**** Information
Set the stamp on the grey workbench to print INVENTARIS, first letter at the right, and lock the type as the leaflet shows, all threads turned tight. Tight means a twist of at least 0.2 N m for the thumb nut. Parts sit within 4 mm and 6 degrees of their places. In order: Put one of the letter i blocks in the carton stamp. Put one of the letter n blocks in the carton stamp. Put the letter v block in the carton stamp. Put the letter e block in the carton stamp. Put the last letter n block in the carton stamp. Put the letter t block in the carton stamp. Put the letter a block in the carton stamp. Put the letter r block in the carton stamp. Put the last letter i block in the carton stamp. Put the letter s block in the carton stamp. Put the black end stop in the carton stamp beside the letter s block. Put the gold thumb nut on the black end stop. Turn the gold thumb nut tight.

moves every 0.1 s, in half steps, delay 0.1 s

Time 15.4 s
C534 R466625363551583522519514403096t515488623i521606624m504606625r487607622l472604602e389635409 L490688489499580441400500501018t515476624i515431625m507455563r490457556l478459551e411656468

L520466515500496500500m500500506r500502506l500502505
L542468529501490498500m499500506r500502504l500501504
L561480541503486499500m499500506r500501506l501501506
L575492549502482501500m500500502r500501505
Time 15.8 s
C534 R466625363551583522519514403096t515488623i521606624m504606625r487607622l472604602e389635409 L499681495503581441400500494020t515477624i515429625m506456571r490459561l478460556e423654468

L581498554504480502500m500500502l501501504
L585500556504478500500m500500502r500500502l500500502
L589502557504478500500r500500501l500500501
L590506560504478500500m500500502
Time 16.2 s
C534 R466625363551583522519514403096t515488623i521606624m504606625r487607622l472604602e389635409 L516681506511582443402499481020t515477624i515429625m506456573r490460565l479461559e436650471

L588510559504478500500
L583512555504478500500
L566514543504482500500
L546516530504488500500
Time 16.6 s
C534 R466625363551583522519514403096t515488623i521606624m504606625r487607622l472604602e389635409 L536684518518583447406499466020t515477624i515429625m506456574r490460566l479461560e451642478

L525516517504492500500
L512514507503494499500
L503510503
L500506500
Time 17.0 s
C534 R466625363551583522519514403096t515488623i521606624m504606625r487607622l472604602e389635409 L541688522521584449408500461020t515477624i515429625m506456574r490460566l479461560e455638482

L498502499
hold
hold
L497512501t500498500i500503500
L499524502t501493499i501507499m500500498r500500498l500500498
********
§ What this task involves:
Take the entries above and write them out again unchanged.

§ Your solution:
Set the stamp on the grey workbench to print INVENTARIS, first letter at the right, and lock the type as the leaflet shows, all threads turned tight. Tight means a twist of at least 0.2 N m for the thumb nut. Parts sit within 4 mm and 6 degrees of their places. In order: Put one of the letter i blocks in the carton stamp. Put one of the letter n blocks in the carton stamp. Put the letter v block in the carton stamp. Put the letter e block in the carton stamp. Put the last letter n block in the carton stamp. Put the letter t block in the carton stamp. Put the letter a block in the carton stamp. Put the letter r block in the carton stamp. Put the last letter i block in the carton stamp. Put the letter s block in the carton stamp. Put the black end stop in the carton stamp beside the letter s block. Put the gold thumb nut on the black end stop. Turn the gold thumb nut tight.

moves every 0.1 s, in half steps, delay 0.1 s

Time 15.4 s
C534 R466625363551583522519514403096t515488623i521606624m504606625r487607622l472604602e389635409 L490688489499580441400500501018t515476624i515431625m507455563r490457556l478459551e411656468

L520466515500496500500m500500506r500502506l500502505
L542468529501490498500m499500506r500502504l500501504
L561480541503486499500m499500506r500501506l501501506
L575492549502482501500m500500502r500501505
Time 15.8 s
C534 R466625363551583522519514403096t515488623i521606624m504606625r487607622l472604602e389635409 L499681495503581441400500494020t515477624i515429625m506456571r490459561l478460556e423654468

L581498554504480502500m500500502l501501504
L585500556504478500500m500500502r500500502l500500502
L589502557504478500500r500500501l500500501
L590506560504478500500m500500502
Time 16.2 s
C534 R466625363551583522519514403096t515488623i521606624m504606625r487607622l472604602e389635409 L516681506511582443402499481020t515477624i515429625m506456573r490460565l479461559e436650471

L588510559504478500500
L583512555504478500500
L566514543504482500500
L546516530504488500500
Time 16.6 s
C534 R466625363551583522519514403096t515488623i521606624m504606625r487607622l472604602e389635409 L536684518518583447406499466020t515477624i515429625m506456574r490460566l479461560e451642478

L525516517504492500500
L512514507503494499500
L503510503
L500506500
Time 17.0 s
C534 R466625363551583522519514403096t515488623i521606624m504606625r487607622l472604602e389635409 L541688522521584449408500461020t515477624i515429625m506456574r490460566l479461560e455638482

L498502499
hold
hold
L497512501t500498500i500503500
L499524502t501493499i501507499m500500498r500500498l500500498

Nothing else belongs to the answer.